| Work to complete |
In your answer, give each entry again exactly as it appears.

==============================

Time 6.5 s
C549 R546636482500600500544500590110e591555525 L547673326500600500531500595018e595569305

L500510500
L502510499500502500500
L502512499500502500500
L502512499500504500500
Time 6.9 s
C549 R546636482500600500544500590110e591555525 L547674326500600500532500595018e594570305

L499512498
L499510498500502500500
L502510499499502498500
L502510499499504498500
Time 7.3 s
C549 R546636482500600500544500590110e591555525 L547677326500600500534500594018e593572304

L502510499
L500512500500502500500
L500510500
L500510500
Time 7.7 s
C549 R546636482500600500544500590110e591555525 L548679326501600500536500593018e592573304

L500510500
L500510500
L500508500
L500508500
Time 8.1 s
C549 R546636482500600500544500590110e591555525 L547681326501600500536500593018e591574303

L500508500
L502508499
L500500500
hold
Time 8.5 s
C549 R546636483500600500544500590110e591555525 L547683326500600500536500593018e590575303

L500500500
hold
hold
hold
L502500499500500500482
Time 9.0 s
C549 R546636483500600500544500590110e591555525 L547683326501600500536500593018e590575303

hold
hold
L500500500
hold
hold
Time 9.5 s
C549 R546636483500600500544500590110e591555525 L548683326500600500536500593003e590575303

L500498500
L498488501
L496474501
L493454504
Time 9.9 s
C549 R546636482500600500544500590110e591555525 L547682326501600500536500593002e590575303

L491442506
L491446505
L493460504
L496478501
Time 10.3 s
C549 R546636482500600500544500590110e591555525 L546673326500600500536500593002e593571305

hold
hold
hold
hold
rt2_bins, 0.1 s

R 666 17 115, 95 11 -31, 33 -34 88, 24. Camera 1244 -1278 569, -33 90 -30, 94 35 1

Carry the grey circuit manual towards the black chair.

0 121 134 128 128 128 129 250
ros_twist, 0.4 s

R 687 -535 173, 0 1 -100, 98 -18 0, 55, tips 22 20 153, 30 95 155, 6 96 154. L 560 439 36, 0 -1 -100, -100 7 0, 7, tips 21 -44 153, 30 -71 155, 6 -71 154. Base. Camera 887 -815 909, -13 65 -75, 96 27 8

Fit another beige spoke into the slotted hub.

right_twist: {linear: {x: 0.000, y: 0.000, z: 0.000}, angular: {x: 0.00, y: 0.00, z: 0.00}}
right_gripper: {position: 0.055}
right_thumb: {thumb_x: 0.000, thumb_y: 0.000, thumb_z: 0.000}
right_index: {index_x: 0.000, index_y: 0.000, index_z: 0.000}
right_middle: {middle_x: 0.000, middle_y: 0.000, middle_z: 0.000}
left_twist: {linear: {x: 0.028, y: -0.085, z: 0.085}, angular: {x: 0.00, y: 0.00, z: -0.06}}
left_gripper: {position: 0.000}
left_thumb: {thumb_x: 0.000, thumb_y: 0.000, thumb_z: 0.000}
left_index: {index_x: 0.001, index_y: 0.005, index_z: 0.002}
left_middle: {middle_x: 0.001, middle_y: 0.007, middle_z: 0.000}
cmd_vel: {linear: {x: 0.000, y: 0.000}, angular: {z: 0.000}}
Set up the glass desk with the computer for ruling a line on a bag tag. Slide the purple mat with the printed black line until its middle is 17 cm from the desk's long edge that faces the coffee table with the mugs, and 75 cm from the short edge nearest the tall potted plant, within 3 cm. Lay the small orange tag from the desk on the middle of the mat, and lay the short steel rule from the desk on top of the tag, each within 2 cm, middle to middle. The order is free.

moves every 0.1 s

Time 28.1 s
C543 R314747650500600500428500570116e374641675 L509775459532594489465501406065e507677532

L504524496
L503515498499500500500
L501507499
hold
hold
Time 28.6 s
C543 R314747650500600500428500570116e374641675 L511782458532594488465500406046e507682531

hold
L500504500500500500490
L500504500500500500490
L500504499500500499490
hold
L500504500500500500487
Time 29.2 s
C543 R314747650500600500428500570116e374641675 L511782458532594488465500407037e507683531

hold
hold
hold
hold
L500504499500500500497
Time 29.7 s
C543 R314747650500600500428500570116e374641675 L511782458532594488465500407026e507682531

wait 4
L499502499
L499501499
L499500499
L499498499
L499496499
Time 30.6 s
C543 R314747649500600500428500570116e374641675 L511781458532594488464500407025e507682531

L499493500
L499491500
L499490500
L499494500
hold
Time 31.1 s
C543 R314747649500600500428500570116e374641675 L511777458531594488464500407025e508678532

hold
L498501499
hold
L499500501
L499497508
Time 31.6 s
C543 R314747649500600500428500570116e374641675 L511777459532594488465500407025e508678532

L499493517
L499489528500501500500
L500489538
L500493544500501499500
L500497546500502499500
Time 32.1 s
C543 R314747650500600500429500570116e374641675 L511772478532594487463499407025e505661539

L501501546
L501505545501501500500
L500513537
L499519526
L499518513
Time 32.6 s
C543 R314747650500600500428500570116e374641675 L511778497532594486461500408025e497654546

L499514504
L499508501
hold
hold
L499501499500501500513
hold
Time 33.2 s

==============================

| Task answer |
Time 6.5 s
C549 R546636482500600500544500590110e591555525 L547673326500600500531500595018e595569305

L500510500
L502510499500502500500
L502512499500502500500
L502512499500504500500
Time 6.9 s
C549 R546636482500600500544500590110e591555525 L547674326500600500532500595018e594570305

L499512498
L499510498500502500500
L502510499499502498500
L502510499499504498500
Time 7.3 s
C549 R546636482500600500544500590110e591555525 L547677326500600500534500594018e593572304

L502510499
L500512500500502500500
L500510500
L500510500
Time 7.7 s
C549 R546636482500600500544500590110e591555525 L548679326501600500536500593018e592573304

L500510500
L500510500
L500508500
L500508500
Time 8.1 s
C549 R546636482500600500544500590110e591555525 L547681326501600500536500593018e591574303

L500508500
L502508499
L500500500
hold
Time 8.5 s
C549 R546636483500600500544500590110e591555525 L547683326500600500536500593018e590575303

L500500500
hold
hold
hold
L502500499500500500482
Time 9.0 s
C549 R546636483500600500544500590110e591555525 L547683326501600500536500593018e590575303

hold
hold
L500500500
hold
hold
Time 9.5 s
C549 R546636483500600500544500590110e591555525 L548683326500600500536500593003e590575303

L500498500
L498488501
L496474501
L493454504
Time 9.9 s
C549 R546636482500600500544500590110e591555525 L547682326501600500536500593002e590575303

L491442506
L491446505
L493460504
L496478501
Time 10.3 s
C549 R546636482500600500544500590110e591555525 L546673326500600500536500593002e593571305

hold
hold
hold
hold
rt2_bins, 0.1 s

R 666 17 115, 95 11 -31, 33 -34 88, 24. Camera 1244 -1278 569, -33 90 -30, 94 35 1

Carry the grey circuit manual towards the black chair.

0 121 134 128 128 128 129 250
ros_twist, 0.4 s

R 687 -535 173, 0 1 -100, 98 -18 0, 55, tips 22 20 153, 30 95 155, 6 96 154. L 560 439 36, 0 -1 -100, -100 7 0, 7, tips 21 -44 153, 30 -71 155, 6 -71 154. Base. Camera 887 -815 909, -13 65 -75, 96 27 8

Fit another beige spoke into the slotted hub.

right_twist: {linear: {x: 0.000, y: 0.000, z: 0.000}, angular: {x: 0.00, y: 0.00, z: 0.00}}
right_gripper: {position: 0.055}
right_thumb: {thumb_x: 0.000, thumb_y: 0.000, thumb_z: 0.000}
right_index: {index_x: 0.000, index_y: 0.000, index_z: 0.000}
right_middle: {middle_x: 0.000, middle_y: 0.000, middle_z: 0.000}
left_twist: {linear: {x: 0.028, y: -0.085, z: 0.085}, angular: {x: 0.00, y: 0.00, z: -0.06}}
left_gripper: {position: 0.000}
left_thumb: {thumb_x: 0.000, thumb_y: 0.000, thumb_z: 0.000}
left_index: {index_x: 0.001, index_y: 0.005, index_z: 0.002}
left_middle: {middle_x: 0.001, middle_y: 0.007, middle_z: 0.000}
cmd_vel: {linear: {x: 0.000, y: 0.000}, angular: {z: 0.000}}
Set up the glass desk with the computer for ruling a line on a bag tag. Slide the purple mat with the printed black line until its middle is 17 cm from the desk's long edge that faces the coffee table with the mugs, and 75 cm from the short edge nearest the tall potted plant, within 3 cm. Lay the small orange tag from the desk on the middle of the mat, and lay the short steel rule from the desk on top of the tag, each within 2 cm, middle to middle. The order is free.

moves every 0.1 s

Time 28.1 s
C543 R314747650500600500428500570116e374641675 L509775459532594489465501406065e507677532

L504524496
L503515498499500500500
L501507499
hold
hold
Time 28.6 s
C543 R314747650500600500428500570116e374641675 L511782458532594488465500406046e507682531

hold
L500504500500500500490
L500504500500500500490
L500504499500500499490
hold
L500504500500500500487
Time 29.2 s
C543 R314747650500600500428500570116e374641675 L511782458532594488465500407037e507683531

hold
hold
hold
hold
L500504499500500500497
Time 29.7 s
C543 R314747650500600500428500570116e374641675 L511782458532594488465500407026e507682531

wait 4
L499502499
L499501499
L499500499
L499498499
L499496499
Time 30.6 s
C543 R314747649500600500428500570116e374641675 L511781458532594488464500407025e507682531

L499493500
L499491500
L499490500
L499494500
hold
Time 31.1 s
C543 R314747649500600500428500570116e374641675 L511777458531594488464500407025e508678532

hold
L498501499
hold
L499500501
L499497508
Time 31.6 s
C543 R314747649500600500428500570116e374641675 L511777459532594488465500407025e508678532

L499493517
L499489528500501500500
L500489538
L500493544500501499500
L500497546500502499500
Time 32.1 s
C543 R314747650500600500429500570116e374641675 L511772478532594487463499407025e505661539

L501501546
L501505545501501500500
L500513537
L499519526
L499518513
Time 32.6 s
C543 R314747650500600500428500570116e374641675 L511778497532594486461500408025e497654546

L499514504
L499508501
hold
hold
L499501499500501500513
hold
Time 33.2 s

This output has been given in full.